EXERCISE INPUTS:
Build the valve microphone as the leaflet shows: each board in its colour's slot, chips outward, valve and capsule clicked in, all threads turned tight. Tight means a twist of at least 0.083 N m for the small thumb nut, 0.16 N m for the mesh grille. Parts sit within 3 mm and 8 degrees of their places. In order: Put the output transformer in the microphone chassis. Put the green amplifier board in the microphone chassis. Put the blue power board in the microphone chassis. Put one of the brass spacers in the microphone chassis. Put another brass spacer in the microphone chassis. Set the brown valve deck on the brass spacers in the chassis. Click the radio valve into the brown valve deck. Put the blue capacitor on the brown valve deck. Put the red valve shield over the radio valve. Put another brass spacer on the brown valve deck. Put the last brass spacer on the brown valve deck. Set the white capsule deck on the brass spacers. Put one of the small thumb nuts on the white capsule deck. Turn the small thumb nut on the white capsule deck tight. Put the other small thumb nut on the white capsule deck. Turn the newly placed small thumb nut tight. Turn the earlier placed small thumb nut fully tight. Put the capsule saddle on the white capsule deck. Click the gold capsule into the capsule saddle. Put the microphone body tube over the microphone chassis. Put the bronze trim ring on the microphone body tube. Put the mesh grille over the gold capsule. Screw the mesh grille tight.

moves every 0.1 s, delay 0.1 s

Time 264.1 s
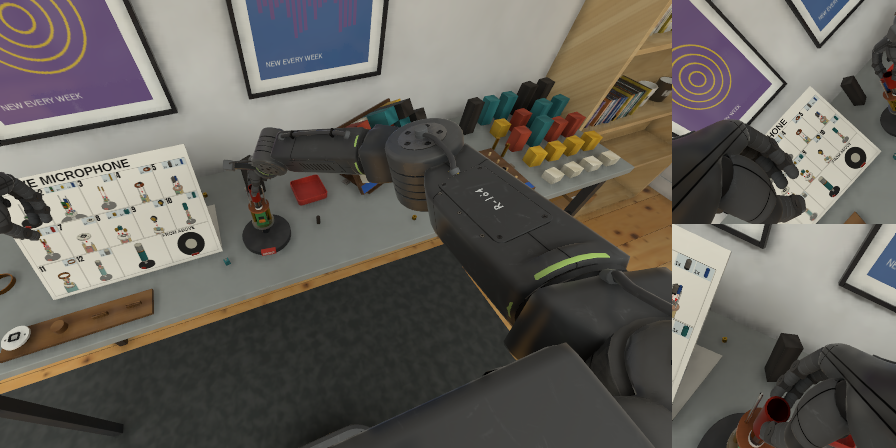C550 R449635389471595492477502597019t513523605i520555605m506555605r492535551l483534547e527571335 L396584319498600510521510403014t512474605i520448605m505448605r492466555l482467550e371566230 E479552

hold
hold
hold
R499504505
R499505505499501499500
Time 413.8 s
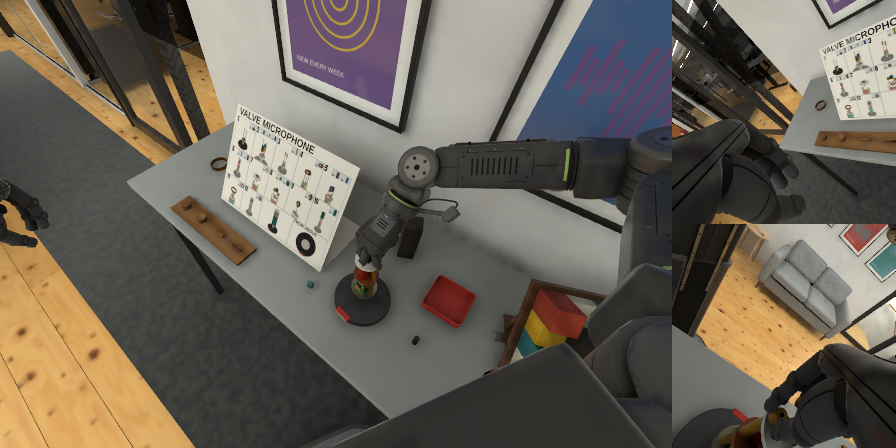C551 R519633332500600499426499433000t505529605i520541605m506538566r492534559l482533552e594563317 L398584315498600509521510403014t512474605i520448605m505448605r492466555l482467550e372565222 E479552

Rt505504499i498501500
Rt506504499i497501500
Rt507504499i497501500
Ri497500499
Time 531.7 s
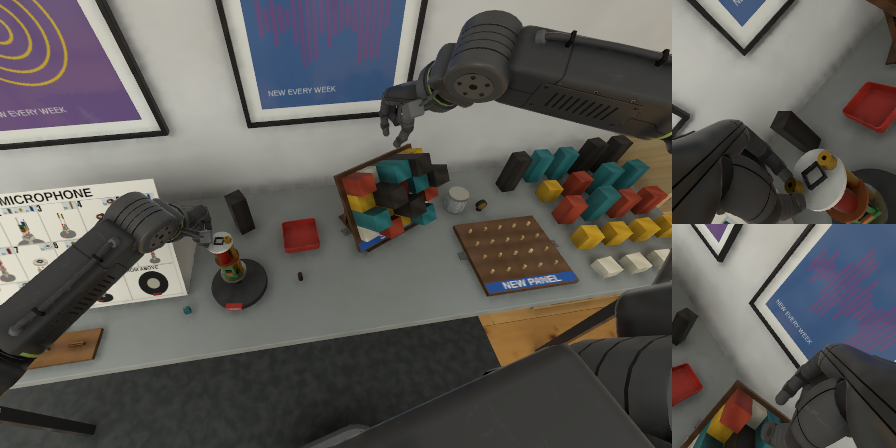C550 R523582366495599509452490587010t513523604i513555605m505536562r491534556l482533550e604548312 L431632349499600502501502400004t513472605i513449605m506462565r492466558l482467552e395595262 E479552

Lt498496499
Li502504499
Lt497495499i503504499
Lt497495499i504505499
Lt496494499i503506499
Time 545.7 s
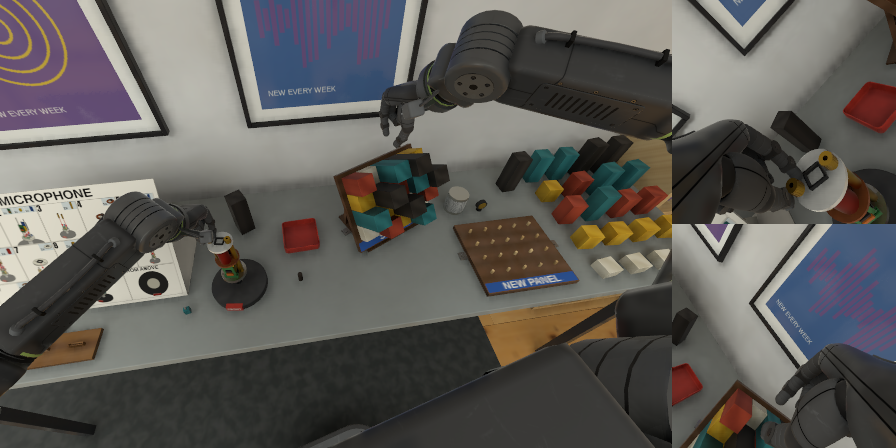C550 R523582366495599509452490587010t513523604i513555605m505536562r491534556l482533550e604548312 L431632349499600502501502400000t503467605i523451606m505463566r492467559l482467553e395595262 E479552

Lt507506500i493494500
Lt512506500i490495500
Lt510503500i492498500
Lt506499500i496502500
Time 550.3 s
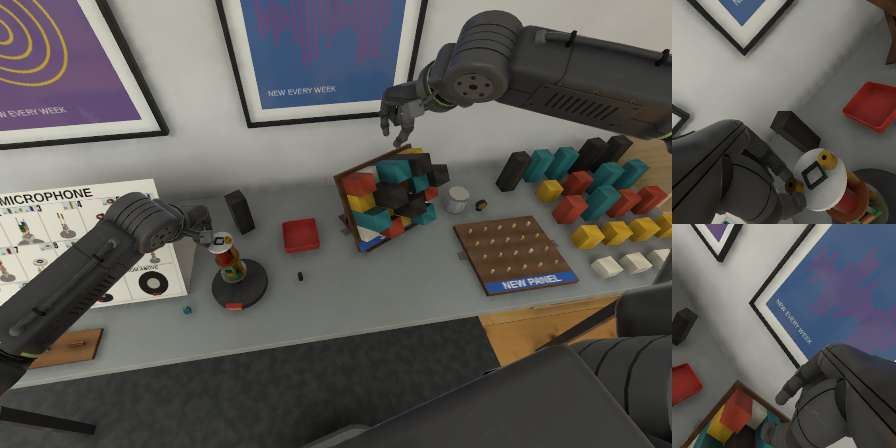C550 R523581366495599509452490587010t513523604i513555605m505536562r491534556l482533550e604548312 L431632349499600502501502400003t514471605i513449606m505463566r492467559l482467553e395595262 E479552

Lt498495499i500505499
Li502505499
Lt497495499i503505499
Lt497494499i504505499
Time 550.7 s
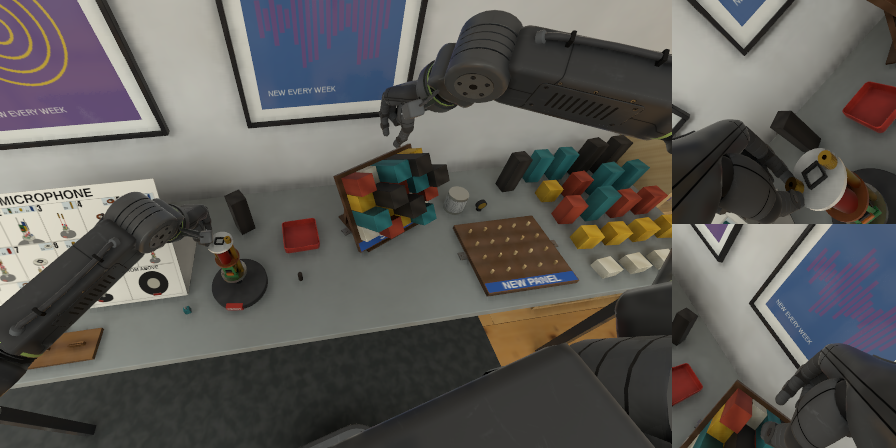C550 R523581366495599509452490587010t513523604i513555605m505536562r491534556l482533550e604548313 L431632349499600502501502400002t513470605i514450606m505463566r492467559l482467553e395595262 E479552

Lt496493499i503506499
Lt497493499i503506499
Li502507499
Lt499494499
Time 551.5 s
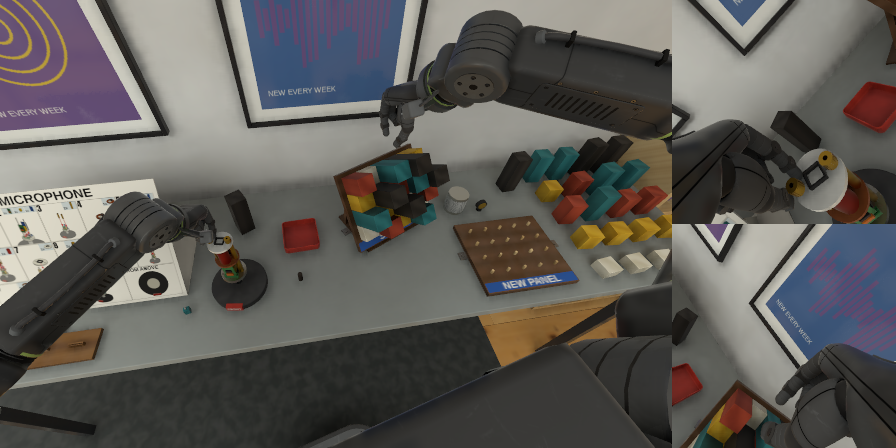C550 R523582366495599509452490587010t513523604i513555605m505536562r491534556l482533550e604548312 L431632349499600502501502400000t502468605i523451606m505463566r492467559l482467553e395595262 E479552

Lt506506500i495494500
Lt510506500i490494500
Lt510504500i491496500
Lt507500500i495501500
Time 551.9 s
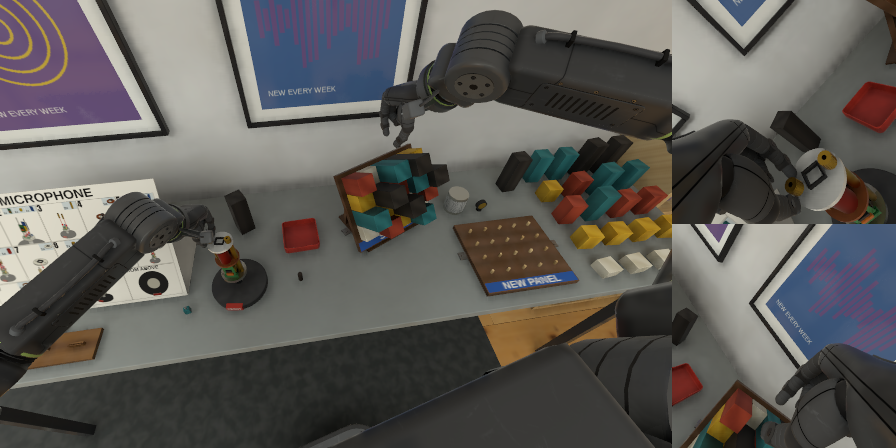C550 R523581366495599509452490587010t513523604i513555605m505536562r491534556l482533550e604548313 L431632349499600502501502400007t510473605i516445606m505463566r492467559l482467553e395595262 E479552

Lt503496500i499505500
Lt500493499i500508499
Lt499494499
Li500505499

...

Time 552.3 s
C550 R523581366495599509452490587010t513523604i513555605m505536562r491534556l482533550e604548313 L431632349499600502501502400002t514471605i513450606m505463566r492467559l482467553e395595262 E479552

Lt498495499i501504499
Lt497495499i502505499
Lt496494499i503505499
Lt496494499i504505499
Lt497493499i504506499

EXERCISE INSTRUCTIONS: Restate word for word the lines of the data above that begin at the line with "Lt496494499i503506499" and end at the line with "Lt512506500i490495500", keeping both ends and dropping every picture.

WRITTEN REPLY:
Lt496494499i503506499
Time 545.7 s
C550 R523582366495599509452490587010t513523604i513555605m505536562r491534556l482533550e604548312 L431632349499600502501502400000t503467605i523451606m505463566r492467559l482467553e395595262 E479552

Lt507506500i493494500
Lt512506500i490495500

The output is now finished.